Our Mad King’s Greenland Obsession

Greenland mountains

Tuesday

Our mad king’s obsession with Greenland has led me to a fascinating 18th century poem by William Cowper. “Greenland under the Influence of the Moravians” caught my eye in part because my wife grew up Moravian and in fact has stories of her ancestors carrying the faith into arctic lands.

In the case of her great-great-great-great grandfather Michael Miksch, however, the locale was northern Russia rather than Greenland. The egalitarian and communitarian faith of the Moravians appealed to many small communities, but Miksch was arrested as a suspected Swedish spy. He was released when he and his fellow Moravians saved their captors after they fell through the ice.

Michael would later turn his attention westward and ended up in Bethlehem, Pennsylvania. His descendants would move on to Gnadenhutten, Ohio (where a few years before a white militia group had massacred two Moravian missionaries and 125 Native American converts) and then to Grace Hill, Iowa, where Julia grew up.

Cowper, who became an evangelical Christian and an ardent opponent of slavery, appears to see the faith of the Moravians as purer and truer than that which flourishes in more temperate climes. (Cowper describes such “false religion” as accompanied by “the pride of lettered ignorance” that “binds in chains of error our accomplished minds.”) By contrast, the simple Moravian beliefs—which included genuine interest in the Inuits—are brighter beams that “shoot into your darkest caves the day/ From which our nicer [more delicate] optics turn away.”

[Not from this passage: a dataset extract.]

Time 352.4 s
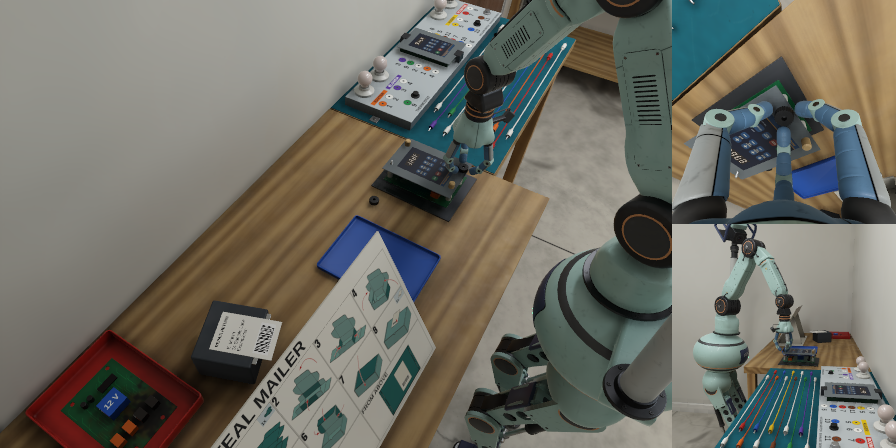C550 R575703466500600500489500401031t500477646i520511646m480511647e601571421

Moravian missions flourished in Greenland until late in the 18th century, when the monopolistic practices of the Danish General Trade Company made imports prohibitively expensive.

In his poem Cowper focuses on Greenland’s harsh climate: “But Winter, armed with terrors here unknown,/ Sits absolute on his unshaken throne.” So American can’t be satisfied with its “soft airs and genial moisture [that] feed and cheer/ Field, fruit, and flower, and every creature here”? It must have frozen wastes as well?

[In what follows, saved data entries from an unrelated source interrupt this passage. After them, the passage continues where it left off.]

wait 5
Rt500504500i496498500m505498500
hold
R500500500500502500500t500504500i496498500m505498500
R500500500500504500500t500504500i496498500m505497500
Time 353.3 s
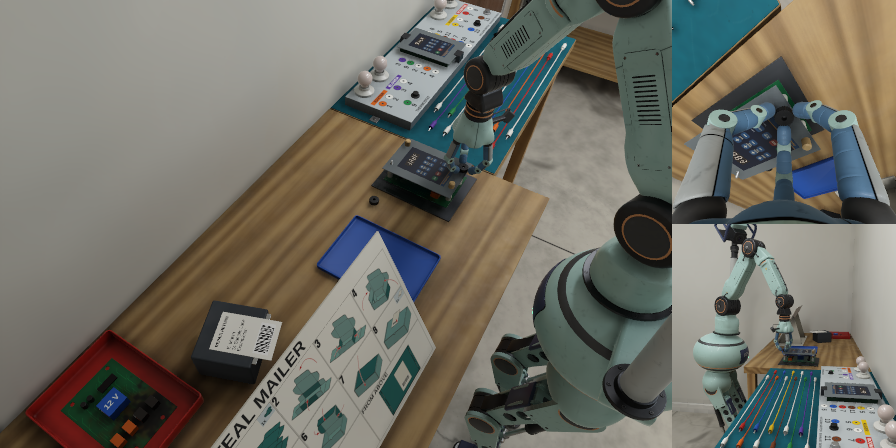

It doesn’t take Moravians to shine the light of truth on Trump’s nakedly imperialistic designs.

Greenland under the Influence of the Moravians
By William Cowper

Fired with a zeal peculiar, they defy
The rage and rigor of a polar sky,
And plant successfully sweet Sharon’s rose
On icy plains and in eternal snows.
Oh, blest within the enclosure of your rocks,
Nor herds have ye to boast, nor bleating flocks;
No fertilizing streams your fields divide,
That show reversed the villas on their side;
No groves have ye; no cheerful sound of bird,
Or voice of turtle, in your land is heard;
Nor grateful eglantine regales the smell
Of those that walk at evening where ye dwell;
But Winter, armed with terrors here unknown,
Sits absolute on his unshaken throne;
Piles up his stores amidst the frozen waste,
And bids the mountains he has built stand fast;
Beckons the legions of his storms away
From happier scenes, to make your land a prey,
Proclaims the soil a conquest he has won,
And scorns to share it with the distant sun.
Yet Truth is yours, remote, unenvied isle!
And Peace, the genuine offspring of her smile;
The pride of lettered ignorance, that binds
In chains of error our accomplished minds,
That decks with all the splendor of the true
A false religion, is unknown to you.
Nature, indeed, vouchsafes for our delight
The sweet vicissitudes of day and night;
Soft airs and genial moisture feed and cheer
Field, fruit, and flower, and every creature here:
But brighter beams than his who fires the skies
Have risen at length on your admiring eyes,
That shoot into your darkest caves the day
From which our nicer optics turn away.